Serious noncompliance: Noncompliance that has the potential to increase risk to research participants, compromise participants’ rights or welfare, or affect the integrity of the research/data or the human research protection program. Examples of serious noncompliance may include, but are not limited to the following: conducting or continuing non-exempt human subjects research without IRB approval; lack of legally effective informed consent from research participants; failure to report or review serious adverse events, unanticipated problems, or substantive changes in research; or inappropriate oversight of the research to ensure the safety of human subjects and the integrity of the research/data.
Specific Component (DOD): Any one of the military branches or organizational entities within the Department of Defense, including the Army, Navy, Air Force, Coast Guard, or Marine Corps.

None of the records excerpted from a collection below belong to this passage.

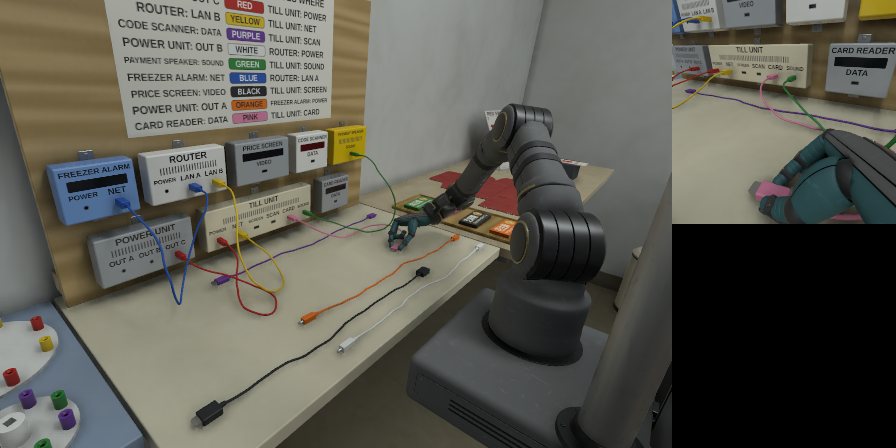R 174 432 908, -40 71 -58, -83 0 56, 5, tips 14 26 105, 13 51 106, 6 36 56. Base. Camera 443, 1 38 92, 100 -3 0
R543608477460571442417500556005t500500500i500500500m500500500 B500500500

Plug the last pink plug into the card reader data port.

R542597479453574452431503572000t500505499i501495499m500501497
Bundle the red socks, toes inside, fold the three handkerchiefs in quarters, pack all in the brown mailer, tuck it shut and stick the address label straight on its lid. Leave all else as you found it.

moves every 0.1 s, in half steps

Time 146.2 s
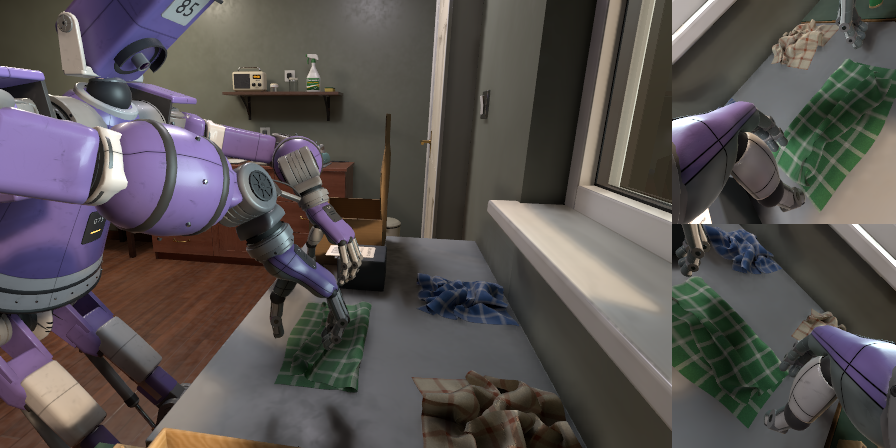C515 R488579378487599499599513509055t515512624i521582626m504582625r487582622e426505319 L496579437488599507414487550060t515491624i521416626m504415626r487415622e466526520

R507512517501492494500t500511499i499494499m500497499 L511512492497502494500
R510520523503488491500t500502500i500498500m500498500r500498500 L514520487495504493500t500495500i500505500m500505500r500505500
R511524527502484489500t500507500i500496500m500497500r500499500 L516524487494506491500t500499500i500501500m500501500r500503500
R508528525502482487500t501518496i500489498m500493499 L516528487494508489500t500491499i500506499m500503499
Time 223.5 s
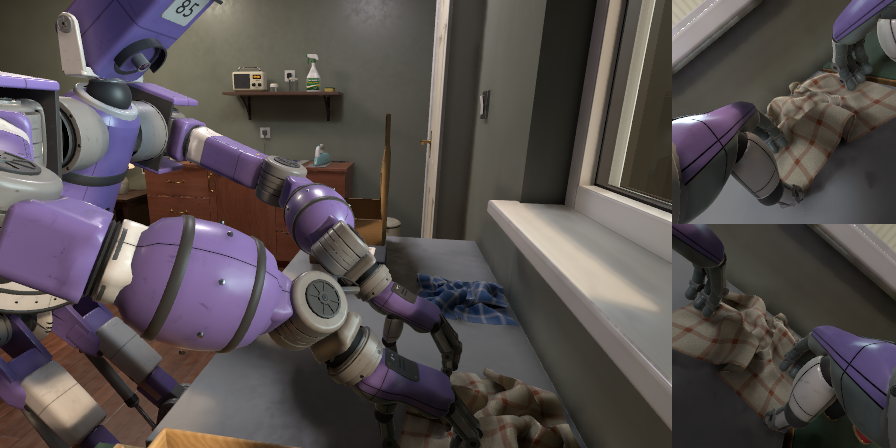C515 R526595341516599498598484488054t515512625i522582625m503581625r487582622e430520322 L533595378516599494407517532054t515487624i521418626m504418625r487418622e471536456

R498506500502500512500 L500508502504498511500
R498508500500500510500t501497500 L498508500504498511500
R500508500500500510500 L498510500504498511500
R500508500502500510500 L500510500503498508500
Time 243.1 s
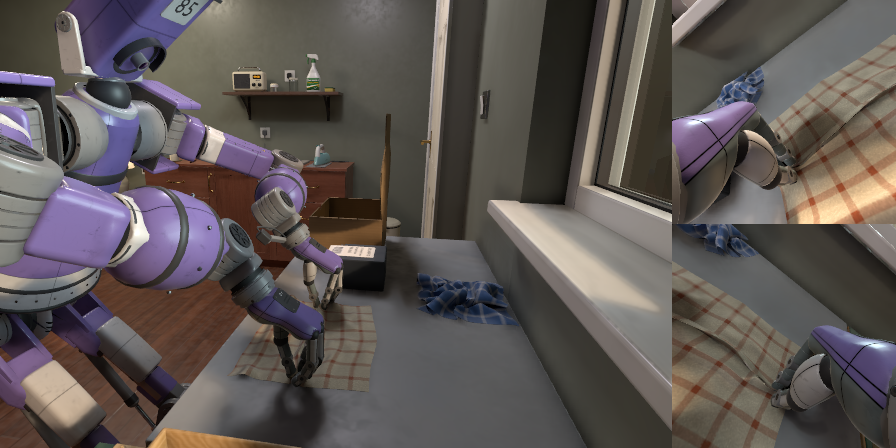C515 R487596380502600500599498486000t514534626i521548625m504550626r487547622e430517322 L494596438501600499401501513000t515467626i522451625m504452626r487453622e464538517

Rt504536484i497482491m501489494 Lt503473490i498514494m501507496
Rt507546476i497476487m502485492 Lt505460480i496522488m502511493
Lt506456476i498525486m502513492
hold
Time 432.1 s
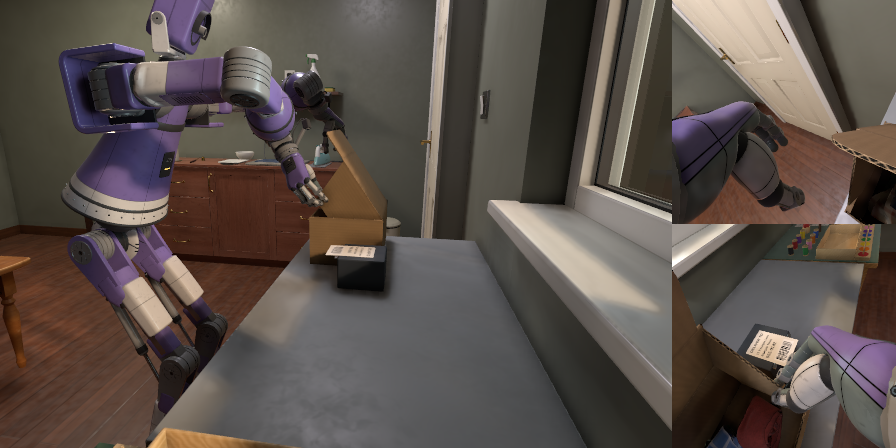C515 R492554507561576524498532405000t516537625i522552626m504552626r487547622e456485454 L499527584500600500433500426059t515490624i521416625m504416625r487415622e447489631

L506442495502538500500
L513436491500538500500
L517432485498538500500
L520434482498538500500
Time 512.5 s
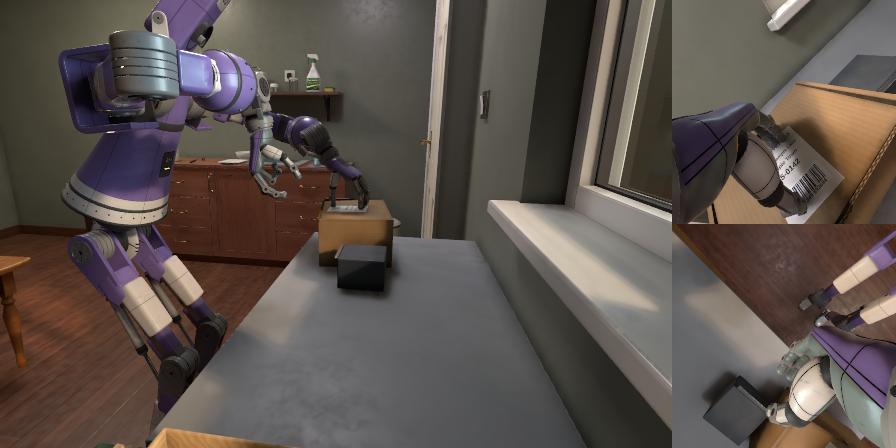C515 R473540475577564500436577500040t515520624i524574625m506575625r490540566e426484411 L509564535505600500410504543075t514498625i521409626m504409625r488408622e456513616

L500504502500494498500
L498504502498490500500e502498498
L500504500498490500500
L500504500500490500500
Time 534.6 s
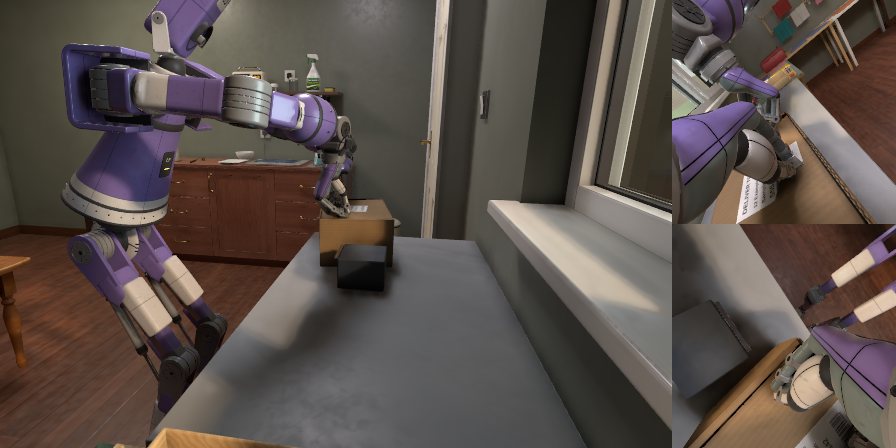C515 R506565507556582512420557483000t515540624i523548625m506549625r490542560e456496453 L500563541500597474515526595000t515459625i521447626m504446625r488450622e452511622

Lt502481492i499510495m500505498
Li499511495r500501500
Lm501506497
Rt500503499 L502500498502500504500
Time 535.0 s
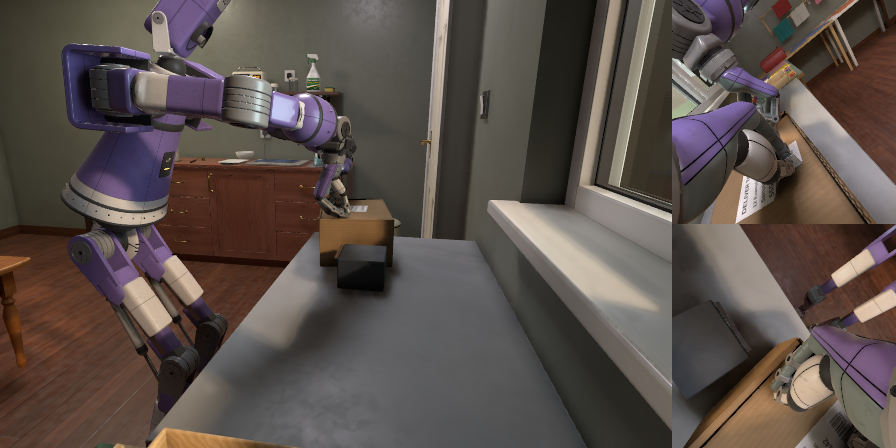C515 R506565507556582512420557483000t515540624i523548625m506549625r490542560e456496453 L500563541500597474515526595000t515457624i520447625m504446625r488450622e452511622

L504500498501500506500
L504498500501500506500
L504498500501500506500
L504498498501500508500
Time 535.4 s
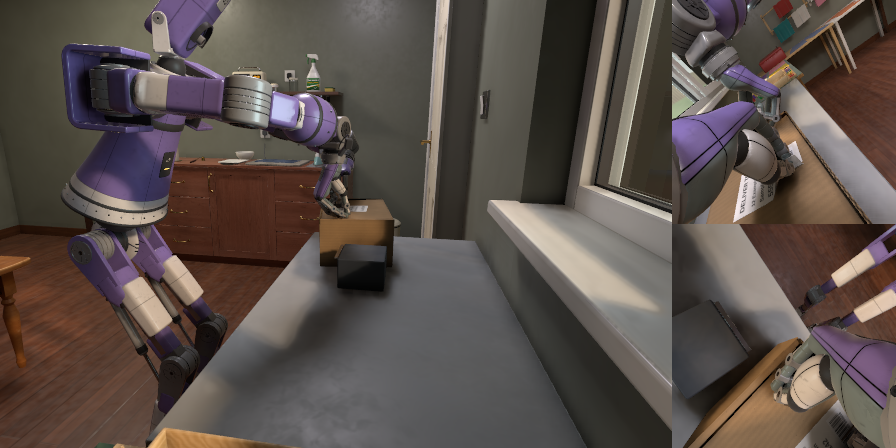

Suspension: An action taken by the IRB Chairs, Vice Chairs, or convened IRBs to withdraw approval for some research activities, temporarily or permanently, or all research activities temporarily, short of permanently withdrawing approval for all research activities. The Institutional Official may also suspend research on an urgent basis. Note: Similar actions taken by investigators or sponsors to stop research activities are not suspensions as described by IRB policy.
Systematic Investigation: A planned scientific or scholarly activity involving qualitative or quantitative data collection and/or data analysis that sets forth an objective(s) and a set of procedures intended to reach the objective(s), i.e., to acquire knowledge, develop a theory, or answer a question.
Tabled: An IRB “action” that indicates that review was not initiated or was not completed, resulting in postponement of IRB review, usually due to loss of quorum or other administrative issue. Research tabled at a convened meeting will be reviewed at a future convened meeting.
Termination: An action taken by the convened IRBs to permanently withdraw approval for all research activities (except for those follow-up procedures that may be necessary to protect the health and/or welfare of participants). Note: Similar actions taken by investigators or sponsors to stop research activities are not terminations as described by IRB policy.
Unanticipated problems involving risks to subjects or others: Unforeseen events (given the nature of the research procedures and subject population) that suggest subjects, research staff, or others are placed at greater risk by the research than previously expected. Unanticipated problems involving risks to subjects or others may be medical or non-medical in nature, and include – but are not limited to – serious, unexpected, and related adverse drug events and unanticipated adverse device effects.
Undue Influence: Excessive or inappropriate reward or other incentive in which a person is induced to act otherwise than by his/her own free will or without adequate consideration of the consequences.
Unrelated: Unassociated or without a timely relationship; evidence exists that an outcome is definitely related to a cause other than the event in question.
Vulnerable Populations (UPDATED, will go into effect January 2019): The vulnerability of the subjects in research studies should be considered as a function of the possibility of coercion or undue influence. This type of vulnerability alone should be the IRB focus of concern in determinations about vulnerable populations.
Written or In Writing (UPDATED, will go into effect January 2019): The new definition of ‘‘written or in writing’’ is included in the Final Rule to clarify that these terms include electronic formats. This definition does not preclude the possibility that consent forms could be in media other than paper or electronic formats and still meet the requirements of the Common Rule.